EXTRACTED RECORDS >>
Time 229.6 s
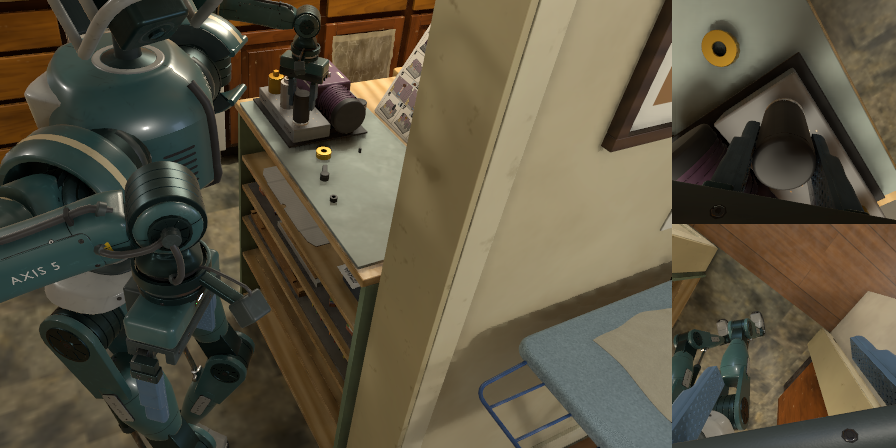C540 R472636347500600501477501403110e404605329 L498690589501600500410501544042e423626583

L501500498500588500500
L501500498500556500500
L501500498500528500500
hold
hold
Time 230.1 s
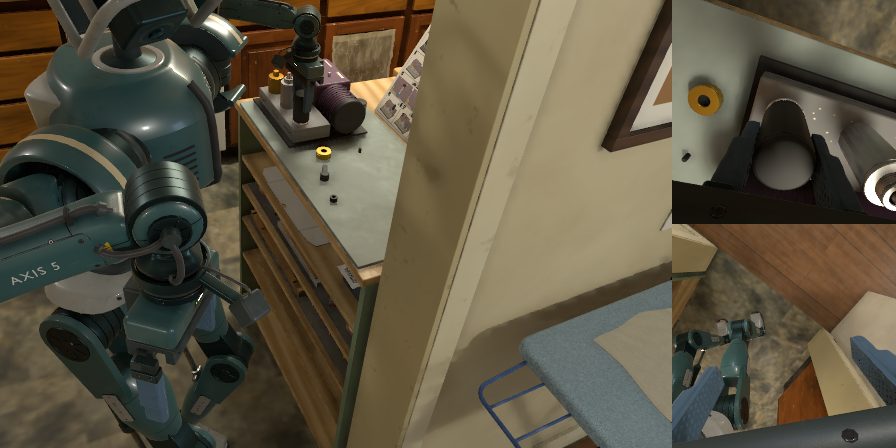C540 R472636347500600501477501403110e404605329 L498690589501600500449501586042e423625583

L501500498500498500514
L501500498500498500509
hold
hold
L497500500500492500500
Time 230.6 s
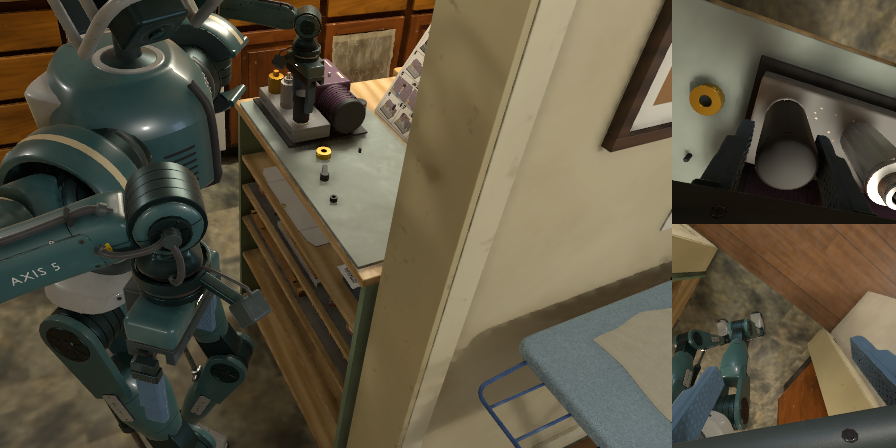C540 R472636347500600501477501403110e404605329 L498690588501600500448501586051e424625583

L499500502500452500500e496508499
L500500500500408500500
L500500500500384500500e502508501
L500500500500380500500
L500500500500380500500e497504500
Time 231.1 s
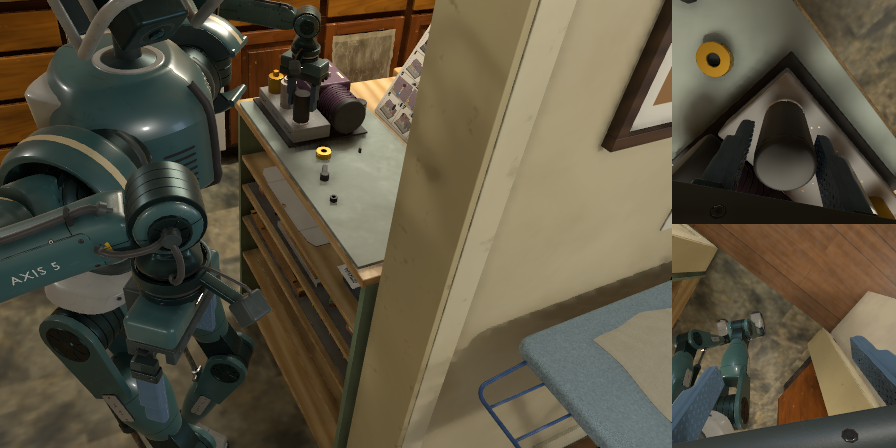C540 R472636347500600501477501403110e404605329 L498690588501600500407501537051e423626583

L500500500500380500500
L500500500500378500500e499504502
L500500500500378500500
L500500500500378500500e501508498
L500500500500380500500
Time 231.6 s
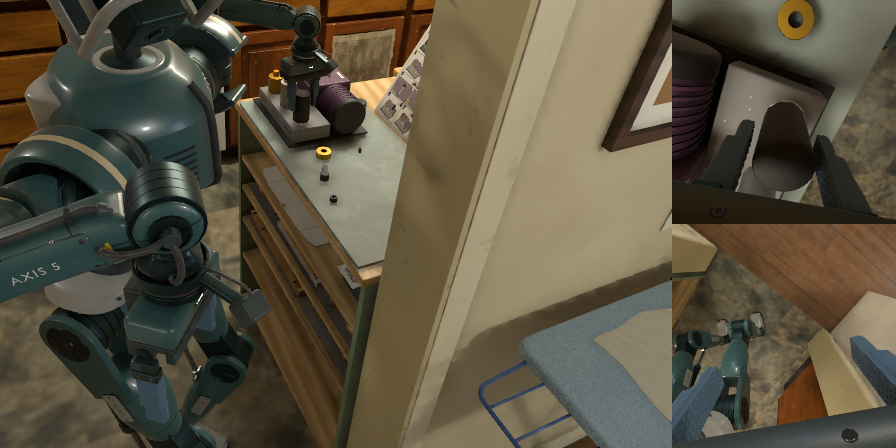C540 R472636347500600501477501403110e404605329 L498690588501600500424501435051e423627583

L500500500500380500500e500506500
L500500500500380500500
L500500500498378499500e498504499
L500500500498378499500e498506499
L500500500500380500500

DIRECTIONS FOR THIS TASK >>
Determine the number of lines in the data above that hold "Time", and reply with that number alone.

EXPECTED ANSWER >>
5